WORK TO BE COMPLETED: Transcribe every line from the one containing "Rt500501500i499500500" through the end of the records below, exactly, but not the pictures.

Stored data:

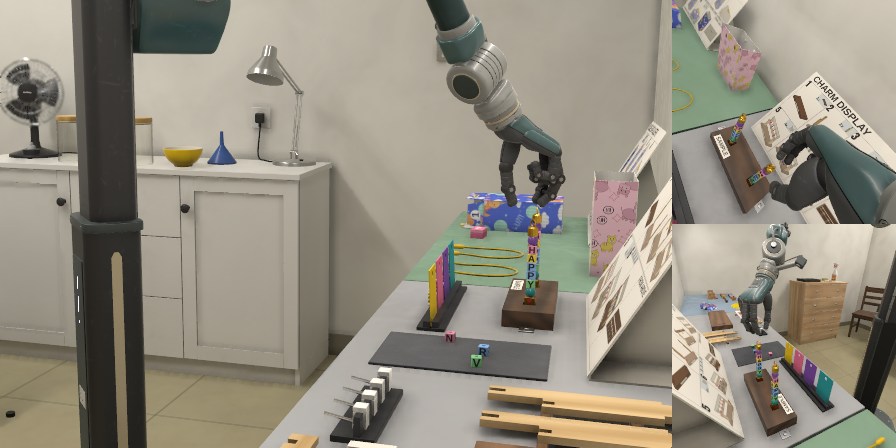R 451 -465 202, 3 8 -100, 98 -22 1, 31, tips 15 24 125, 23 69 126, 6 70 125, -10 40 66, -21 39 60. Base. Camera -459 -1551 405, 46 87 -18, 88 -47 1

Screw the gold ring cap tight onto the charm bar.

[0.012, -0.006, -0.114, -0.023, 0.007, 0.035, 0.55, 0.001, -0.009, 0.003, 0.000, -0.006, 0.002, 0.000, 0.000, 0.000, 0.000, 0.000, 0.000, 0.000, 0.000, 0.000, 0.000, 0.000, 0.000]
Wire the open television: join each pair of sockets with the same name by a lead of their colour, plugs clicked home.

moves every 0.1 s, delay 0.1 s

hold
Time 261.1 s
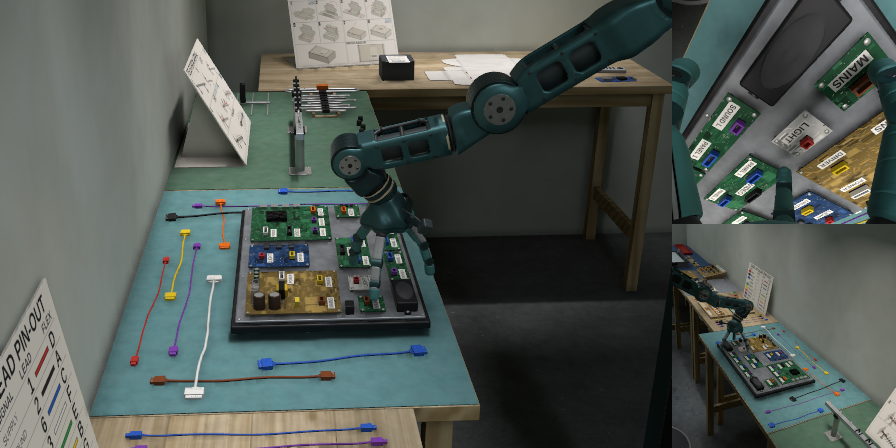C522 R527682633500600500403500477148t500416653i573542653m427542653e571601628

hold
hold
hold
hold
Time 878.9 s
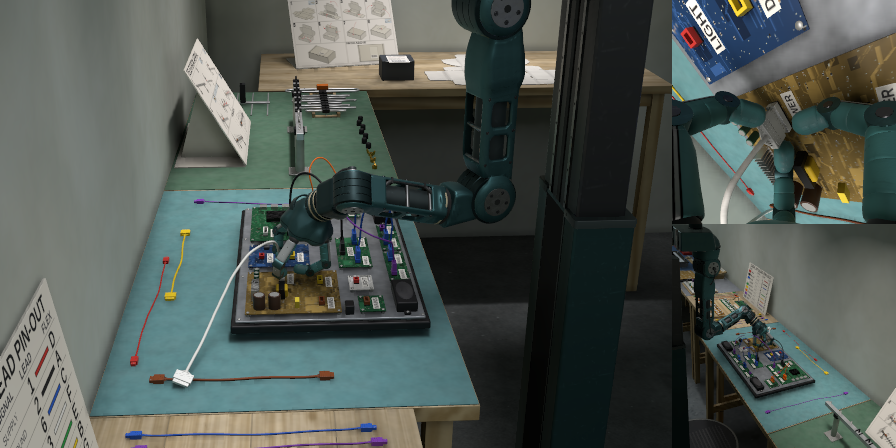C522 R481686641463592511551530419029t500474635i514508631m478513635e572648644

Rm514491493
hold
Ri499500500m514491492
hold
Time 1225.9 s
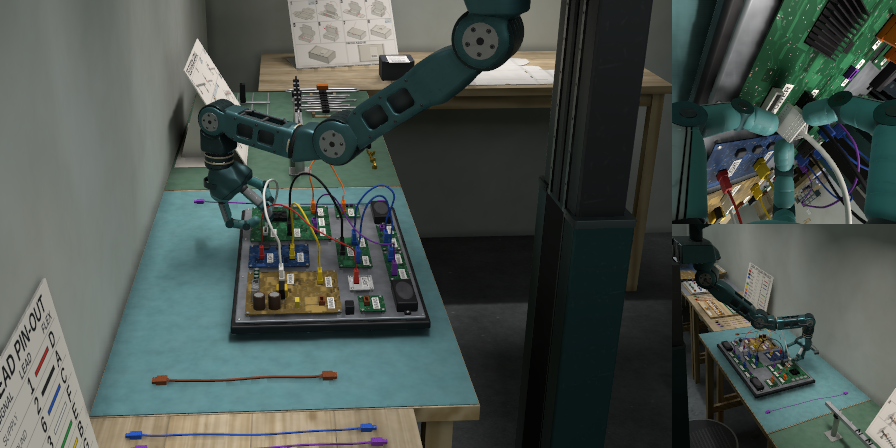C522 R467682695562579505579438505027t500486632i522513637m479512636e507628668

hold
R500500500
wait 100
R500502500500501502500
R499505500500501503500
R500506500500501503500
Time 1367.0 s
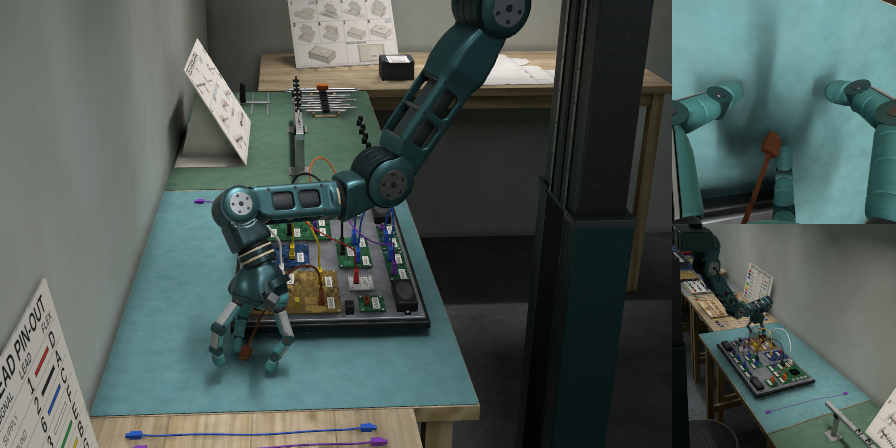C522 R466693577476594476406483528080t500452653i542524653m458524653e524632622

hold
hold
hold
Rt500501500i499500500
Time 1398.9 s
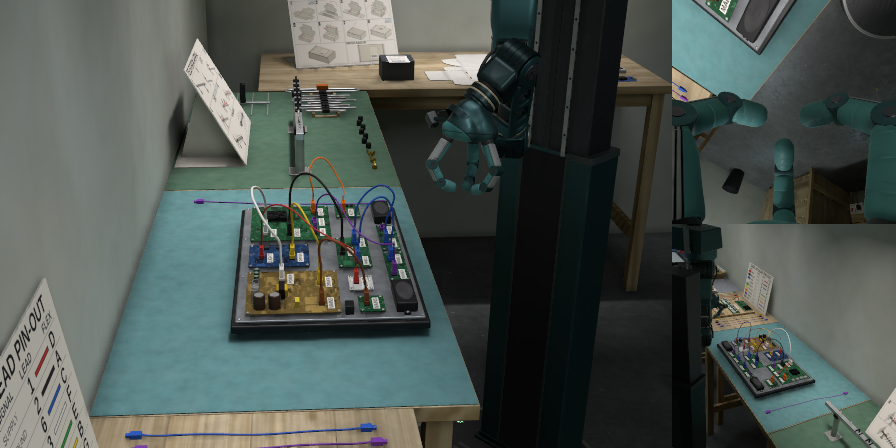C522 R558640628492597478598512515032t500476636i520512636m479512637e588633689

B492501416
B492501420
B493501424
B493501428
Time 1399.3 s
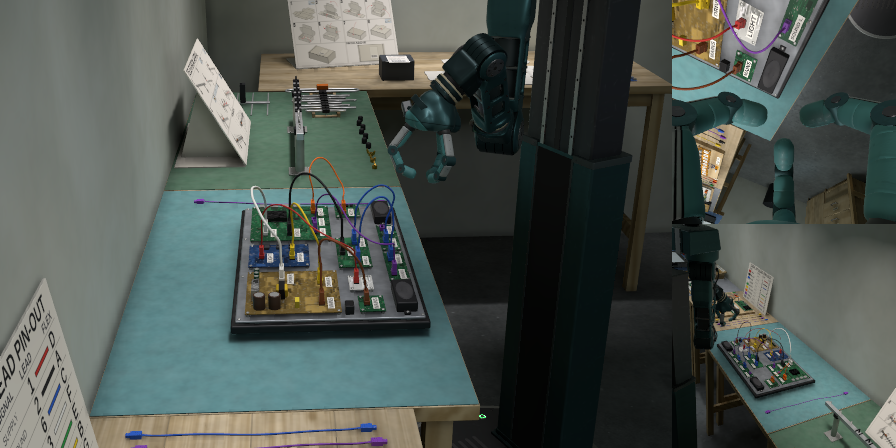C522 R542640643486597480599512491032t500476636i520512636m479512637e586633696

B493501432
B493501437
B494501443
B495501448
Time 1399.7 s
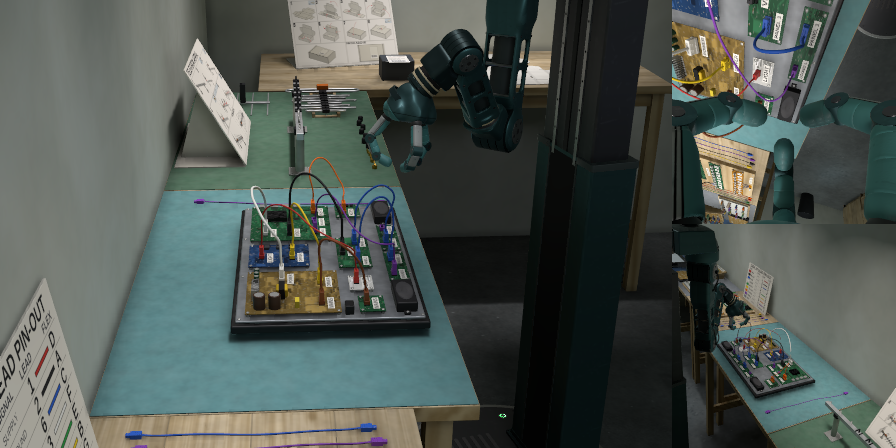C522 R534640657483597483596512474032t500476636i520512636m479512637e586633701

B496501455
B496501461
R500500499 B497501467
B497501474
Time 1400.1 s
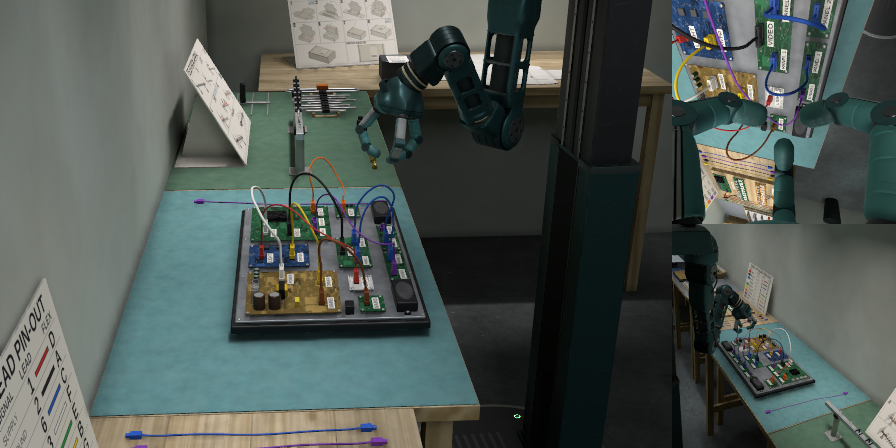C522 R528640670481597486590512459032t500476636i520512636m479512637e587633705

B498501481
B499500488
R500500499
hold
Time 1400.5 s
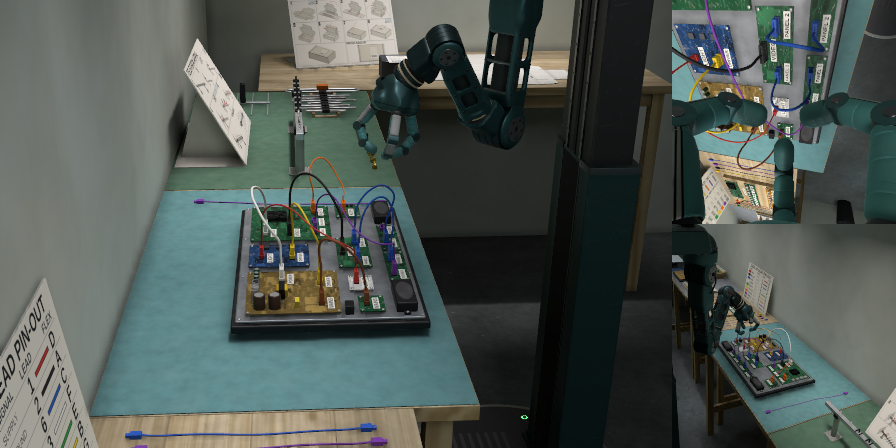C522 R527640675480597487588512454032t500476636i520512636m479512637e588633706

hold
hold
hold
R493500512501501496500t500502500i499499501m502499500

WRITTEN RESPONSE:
Rt500501500i499500500
Time 1398.9 s
C522 R558640628492597478598512515032t500476636i520512636m479512637e588633689

B492501416
B492501420
B493501424
B493501428
Time 1399.3 s
C522 R542640643486597480599512491032t500476636i520512636m479512637e586633696

B493501432
B493501437
B494501443
B495501448
Time 1399.7 s
C522 R534640657483597483596512474032t500476636i520512636m479512637e586633701

B496501455
B496501461
R500500499 B497501467
B497501474
Time 1400.1 s
C522 R528640670481597486590512459032t500476636i520512636m479512637e587633705

B498501481
B499500488
R500500499
hold
Time 1400.5 s
C522 R527640675480597487588512454032t500476636i520512636m479512637e588633706

hold
hold
hold
R493500512501501496500t500502500i499499501m502499500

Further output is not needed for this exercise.